Sio-Long Lo

Publication Date



Technical Report: UTEP-CS-10-25


Once we have a collection of values x1, ..., ,xn corresponding a class of objects, a usual way to decide whether a new object with the value x of the corresponding property belongs to this class is to check whether the value x belongs to interval [E - k0 * s, E + k0 * s], where E = (1/n) * (x1 + ... + xn) is the sample mean, V = s^2 = (1/n) * ((x1 - E)^2 + ... + (xn - E)^2) is the sample variance, and the parameter k0 is determined by the degree of confidence with which we want to make the decision. For each value x, the degree of confidence that x belongs to the class depends on the smallest value k for which x belongs to the interval [E - k * s, E + k * s], i.e., on the ratio r = 1/k = s/(E - x). In practice, we often only know the intervals [xi] that contain the actual values xi.
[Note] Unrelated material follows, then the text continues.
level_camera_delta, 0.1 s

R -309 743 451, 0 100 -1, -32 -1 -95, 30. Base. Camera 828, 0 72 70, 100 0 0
Different values xi from these intervals lead, in general, to different values of r, so it is desirable to compute the range [r] of corresponding values of r. Polynomial-time algorithms are known for computing [r] under certain conditions; whether it is possible that [r] can be computed in polynomial time was unknown. In this paper, we prove that the problem of computing [r] is NP-hard. A similar NP-hardness result is proven for a similar ratio V/E that is used in clustering.